I love being on the road. When you cycle, your slow and steady pace enables you to get to know the countries you’re visiting in a way that is not possible when city-hopping. Your impressions of that place are influenced more by entire regions than major tourist sites. You work hard for the distance you cover, whether beautiful landscapes or smelly buffalo fields. Although you do not stop in every quaint town or for every beautiful view, you experience the journey in a much more tangible way than you could by train or car. You feel like you’re a part of your environment, and not just an observer behind a window.
You do, however, get smelly on the road. The feeling of hair plastered to your head in a impressive sweaty greasy helmet-hair-do becomes normal. The other day I wondered aloud about whether I would be allowed to look around a dance studio we passed. Thomas kindly reminded me that I looked rather homeless and had black grease smeared down my legs… I didn’t check out the dance studio.
The filth adds to our endless appreciation for our hosts along our way. A nice shower and a deep sleep go a long way.
My aunt and uncle, Fiona and Brandon, who live in Poggiardo, provided us with everything three worn-down travellers could hope for: hot showers, warm beds, and food galore. Fiona and Brandon are undertaking a massive restoration project.
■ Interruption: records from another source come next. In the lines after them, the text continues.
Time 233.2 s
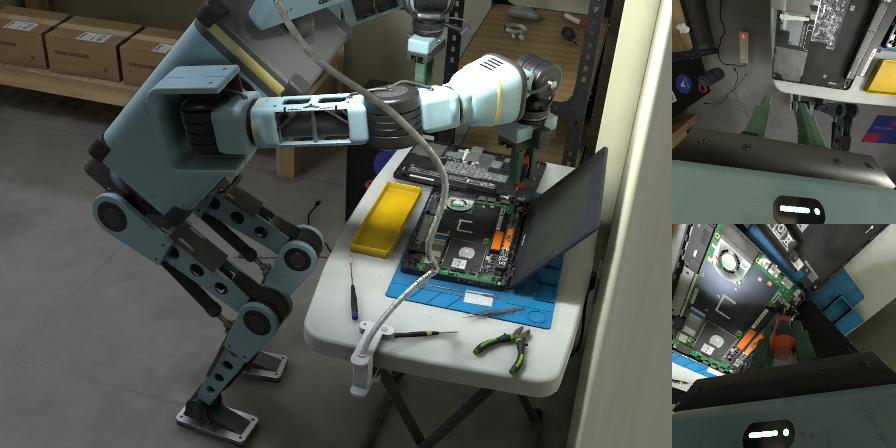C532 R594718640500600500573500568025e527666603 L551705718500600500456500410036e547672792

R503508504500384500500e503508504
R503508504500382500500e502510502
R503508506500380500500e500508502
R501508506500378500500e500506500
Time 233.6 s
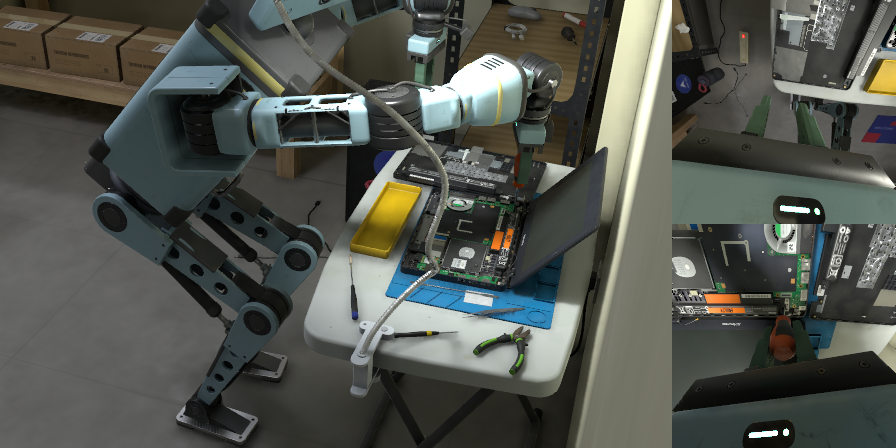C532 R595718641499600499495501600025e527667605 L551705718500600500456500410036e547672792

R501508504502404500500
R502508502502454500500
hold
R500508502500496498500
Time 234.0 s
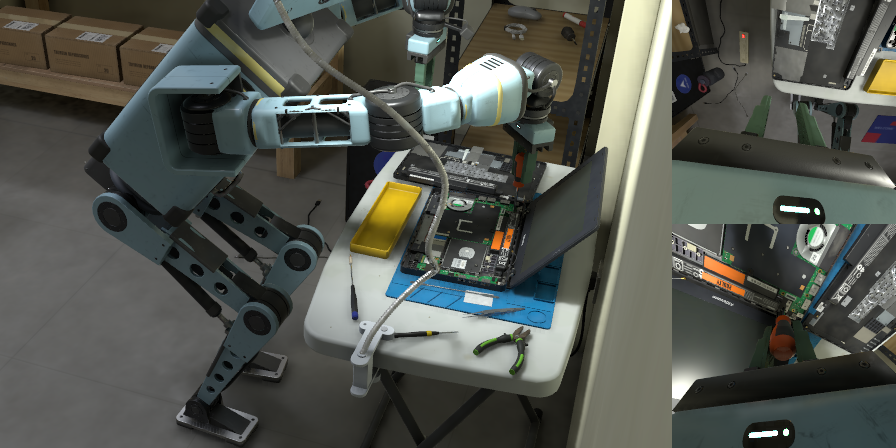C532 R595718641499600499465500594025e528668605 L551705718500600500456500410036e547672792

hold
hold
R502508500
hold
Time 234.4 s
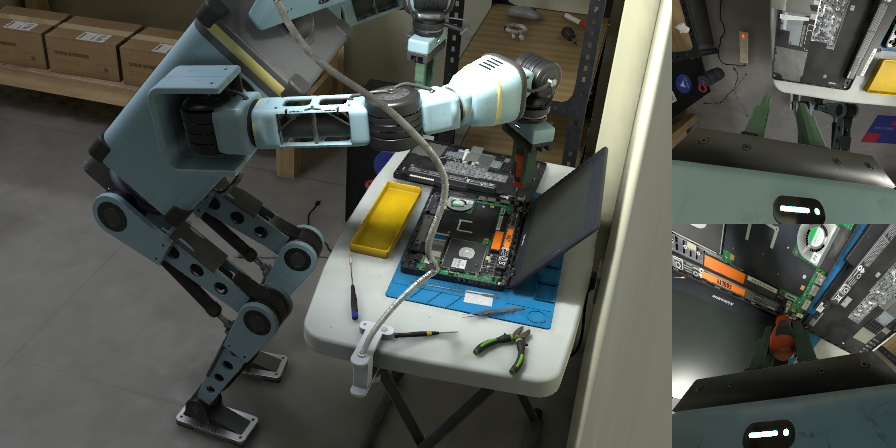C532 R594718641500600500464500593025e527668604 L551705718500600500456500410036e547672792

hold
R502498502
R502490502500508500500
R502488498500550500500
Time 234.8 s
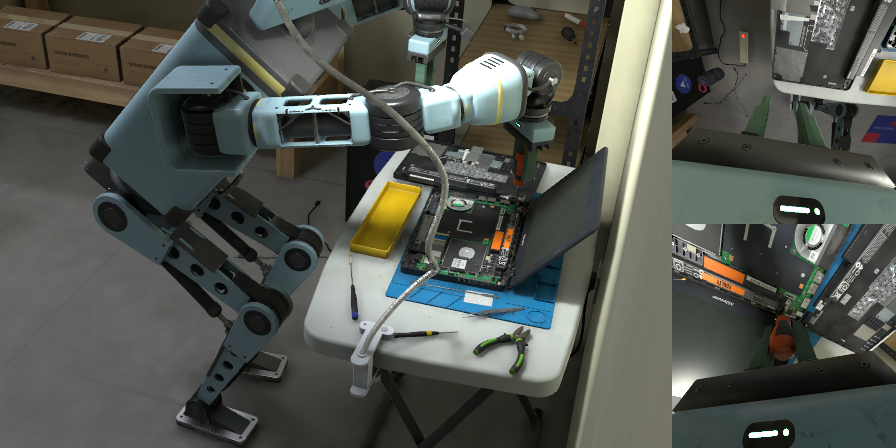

They are turning a dilapidated 18th century Masseria into a beautiful home. Masserias, old farmhouses that were fortified to protect the farmers against attacks from the Turks or pirates, are common to the region of Puglia. We ate home-grown olives (they brought in 75 year-old olive trees by crane to plant on the property), and drank Aperol spritz’ in the room where the animals used to poop and drink from troughs. Fiona’s artistic eye has completely transformed the property. It was so lovely to visit Italy’s “heel”, and it was important for me to catch up with family I haven’t managed to see in years.
Over a few Aperol spritz’… Or maybe the 5L bottle of wine… We decided to meet up with Fiona and Brandon in Matera. We had no idea what Matera was, but it was exactly on our route to Naples, so we decided we’d see them in three days and specified a campsite as a meeting place. I’m still a little shocked we made it to Matera in time; the persistent headwind made even cycling downhill difficult. But on the third morning we were finishing up our bottle of Fiona’s homemade finocchietto (fennel liquor) when she and Brandon drove their massive white van into the campsite.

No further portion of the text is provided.